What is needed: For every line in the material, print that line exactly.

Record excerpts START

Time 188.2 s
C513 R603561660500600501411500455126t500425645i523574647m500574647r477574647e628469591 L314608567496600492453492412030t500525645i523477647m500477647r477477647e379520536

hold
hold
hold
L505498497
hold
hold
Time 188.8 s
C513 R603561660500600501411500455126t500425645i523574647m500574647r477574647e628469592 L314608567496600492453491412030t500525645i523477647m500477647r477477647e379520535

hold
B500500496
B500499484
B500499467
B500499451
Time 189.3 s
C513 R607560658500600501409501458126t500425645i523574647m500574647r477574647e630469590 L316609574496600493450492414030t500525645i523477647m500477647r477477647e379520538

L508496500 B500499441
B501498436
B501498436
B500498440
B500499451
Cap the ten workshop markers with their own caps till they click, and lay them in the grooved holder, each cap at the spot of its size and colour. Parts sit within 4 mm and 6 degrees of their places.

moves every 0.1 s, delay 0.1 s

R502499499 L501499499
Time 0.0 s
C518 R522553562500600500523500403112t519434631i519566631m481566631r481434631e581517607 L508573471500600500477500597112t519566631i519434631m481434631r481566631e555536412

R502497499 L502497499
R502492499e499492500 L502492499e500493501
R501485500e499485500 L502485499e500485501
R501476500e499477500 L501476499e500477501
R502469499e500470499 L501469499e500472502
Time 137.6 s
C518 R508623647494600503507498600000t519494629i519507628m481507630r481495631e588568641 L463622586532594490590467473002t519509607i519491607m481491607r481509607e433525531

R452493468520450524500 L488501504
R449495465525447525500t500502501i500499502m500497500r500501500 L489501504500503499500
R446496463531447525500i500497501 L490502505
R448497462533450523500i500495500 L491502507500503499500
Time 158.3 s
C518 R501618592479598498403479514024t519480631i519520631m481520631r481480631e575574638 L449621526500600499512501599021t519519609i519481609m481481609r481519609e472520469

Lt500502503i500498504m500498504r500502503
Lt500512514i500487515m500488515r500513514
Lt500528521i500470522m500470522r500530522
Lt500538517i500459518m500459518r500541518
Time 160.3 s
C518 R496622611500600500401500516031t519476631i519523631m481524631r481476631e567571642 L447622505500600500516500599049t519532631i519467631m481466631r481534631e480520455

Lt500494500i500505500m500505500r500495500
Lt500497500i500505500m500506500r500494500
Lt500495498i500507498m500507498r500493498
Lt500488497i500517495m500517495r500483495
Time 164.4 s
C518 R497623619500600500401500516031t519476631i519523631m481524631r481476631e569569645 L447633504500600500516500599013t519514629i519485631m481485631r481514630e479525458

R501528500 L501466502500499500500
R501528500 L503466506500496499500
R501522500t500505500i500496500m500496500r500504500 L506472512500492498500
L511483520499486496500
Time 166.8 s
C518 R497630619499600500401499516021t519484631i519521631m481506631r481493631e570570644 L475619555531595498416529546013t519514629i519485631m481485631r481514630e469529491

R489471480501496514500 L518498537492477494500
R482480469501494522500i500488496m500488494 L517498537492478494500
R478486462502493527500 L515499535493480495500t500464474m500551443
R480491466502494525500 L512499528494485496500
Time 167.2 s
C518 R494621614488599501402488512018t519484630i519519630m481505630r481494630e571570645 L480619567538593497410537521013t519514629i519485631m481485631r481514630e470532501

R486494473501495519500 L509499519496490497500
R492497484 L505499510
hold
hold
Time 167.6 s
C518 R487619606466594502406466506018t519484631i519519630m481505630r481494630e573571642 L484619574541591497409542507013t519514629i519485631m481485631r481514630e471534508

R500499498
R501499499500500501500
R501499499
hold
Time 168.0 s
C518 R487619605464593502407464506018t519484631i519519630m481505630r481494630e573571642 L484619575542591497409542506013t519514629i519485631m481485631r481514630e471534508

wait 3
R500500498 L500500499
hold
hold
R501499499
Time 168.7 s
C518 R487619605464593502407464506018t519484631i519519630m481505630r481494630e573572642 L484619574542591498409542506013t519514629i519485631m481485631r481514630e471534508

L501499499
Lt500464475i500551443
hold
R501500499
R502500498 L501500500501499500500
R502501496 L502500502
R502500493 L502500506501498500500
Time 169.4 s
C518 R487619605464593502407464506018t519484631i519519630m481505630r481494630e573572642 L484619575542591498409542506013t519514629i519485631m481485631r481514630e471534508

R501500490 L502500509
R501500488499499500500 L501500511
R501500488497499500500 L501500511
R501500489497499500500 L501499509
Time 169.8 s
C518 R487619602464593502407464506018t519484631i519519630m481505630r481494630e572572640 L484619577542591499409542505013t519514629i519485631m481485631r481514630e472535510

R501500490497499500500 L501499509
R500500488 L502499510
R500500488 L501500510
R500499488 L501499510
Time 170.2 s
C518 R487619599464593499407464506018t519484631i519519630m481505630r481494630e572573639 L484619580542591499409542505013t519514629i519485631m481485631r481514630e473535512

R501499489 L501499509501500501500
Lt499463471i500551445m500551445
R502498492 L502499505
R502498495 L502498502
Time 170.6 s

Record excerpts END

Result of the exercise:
Time 188.2 s
C513 R603561660500600501411500455126t500425645i523574647m500574647r477574647e628469591 L314608567496600492453492412030t500525645i523477647m500477647r477477647e379520536

hold
hold
hold
L505498497
hold
hold
Time 188.8 s
C513 R603561660500600501411500455126t500425645i523574647m500574647r477574647e628469592 L314608567496600492453491412030t500525645i523477647m500477647r477477647e379520535

hold
B500500496
B500499484
B500499467
B500499451
Time 189.3 s
C513 R607560658500600501409501458126t500425645i523574647m500574647r477574647e630469590 L316609574496600493450492414030t500525645i523477647m500477647r477477647e379520538

L508496500 B500499441
B501498436
B501498436
B500498440
B500499451
Cap the ten workshop markers with their own caps till they click, and lay them in the grooved holder, each cap at the spot of its size and colour. Parts sit within 4 mm and 6 degrees of their places.

moves every 0.1 s, delay 0.1 s

R502499499 L501499499
Time 0.0 s
C518 R522553562500600500523500403112t519434631i519566631m481566631r481434631e581517607 L508573471500600500477500597112t519566631i519434631m481434631r481566631e555536412

R502497499 L502497499
R502492499e499492500 L502492499e500493501
R501485500e499485500 L502485499e500485501
R501476500e499477500 L501476499e500477501
R502469499e500470499 L501469499e500472502
Time 137.6 s
C518 R508623647494600503507498600000t519494629i519507628m481507630r481495631e588568641 L463622586532594490590467473002t519509607i519491607m481491607r481509607e433525531

R452493468520450524500 L488501504
R449495465525447525500t500502501i500499502m500497500r500501500 L489501504500503499500
R446496463531447525500i500497501 L490502505
R448497462533450523500i500495500 L491502507500503499500
Time 158.3 s
C518 R501618592479598498403479514024t519480631i519520631m481520631r481480631e575574638 L449621526500600499512501599021t519519609i519481609m481481609r481519609e472520469

Lt500502503i500498504m500498504r500502503
Lt500512514i500487515m500488515r500513514
Lt500528521i500470522m500470522r500530522
Lt500538517i500459518m500459518r500541518
Time 160.3 s
C518 R496622611500600500401500516031t519476631i519523631m481524631r481476631e567571642 L447622505500600500516500599049t519532631i519467631m481466631r481534631e480520455

Lt500494500i500505500m500505500r500495500
Lt500497500i500505500m500506500r500494500
Lt500495498i500507498m500507498r500493498
Lt500488497i500517495m500517495r500483495
Time 164.4 s
C518 R497623619500600500401500516031t519476631i519523631m481524631r481476631e569569645 L447633504500600500516500599013t519514629i519485631m481485631r481514630e479525458

R501528500 L501466502500499500500
R501528500 L503466506500496499500
R501522500t500505500i500496500m500496500r500504500 L506472512500492498500
L511483520499486496500
Time 166.8 s
C518 R497630619499600500401499516021t519484631i519521631m481506631r481493631e570570644 L475619555531595498416529546013t519514629i519485631m481485631r481514630e469529491

R489471480501496514500 L518498537492477494500
R482480469501494522500i500488496m500488494 L517498537492478494500
R478486462502493527500 L515499535493480495500t500464474m500551443
R480491466502494525500 L512499528494485496500
Time 167.2 s
C518 R494621614488599501402488512018t519484630i519519630m481505630r481494630e571570645 L480619567538593497410537521013t519514629i519485631m481485631r481514630e470532501

R486494473501495519500 L509499519496490497500
R492497484 L505499510
hold
hold
Time 167.6 s
C518 R487619606466594502406466506018t519484631i519519630m481505630r481494630e573571642 L484619574541591497409542507013t519514629i519485631m481485631r481514630e471534508

R500499498
R501499499500500501500
R501499499
hold
Time 168.0 s
C518 R487619605464593502407464506018t519484631i519519630m481505630r481494630e573571642 L484619575542591497409542506013t519514629i519485631m481485631r481514630e471534508

wait 3
R500500498 L500500499
hold
hold
R501499499
Time 168.7 s
C518 R487619605464593502407464506018t519484631i519519630m481505630r481494630e573572642 L484619574542591498409542506013t519514629i519485631m481485631r481514630e471534508

L501499499
Lt500464475i500551443
hold
R501500499
R502500498 L501500500501499500500
R502501496 L502500502
R502500493 L502500506501498500500
Time 169.4 s
C518 R487619605464593502407464506018t519484631i519519630m481505630r481494630e573572642 L484619575542591498409542506013t519514629i519485631m481485631r481514630e471534508

R501500490 L502500509
R501500488499499500500 L501500511
R501500488497499500500 L501500511
R501500489497499500500 L501499509
Time 169.8 s
C518 R487619602464593502407464506018t519484631i519519630m481505630r481494630e572572640 L484619577542591499409542505013t519514629i519485631m481485631r481514630e472535510

R501500490497499500500 L501499509
R500500488 L502499510
R500500488 L501500510
R500499488 L501499510
Time 170.2 s
C518 R487619599464593499407464506018t519484631i519519630m481505630r481494630e572573639 L484619580542591499409542505013t519514629i519485631m481485631r481514630e473535512

R501499489 L501499509501500501500
Lt499463471i500551445m500551445
R502498492 L502499505
R502498495 L502498502
Time 170.6 s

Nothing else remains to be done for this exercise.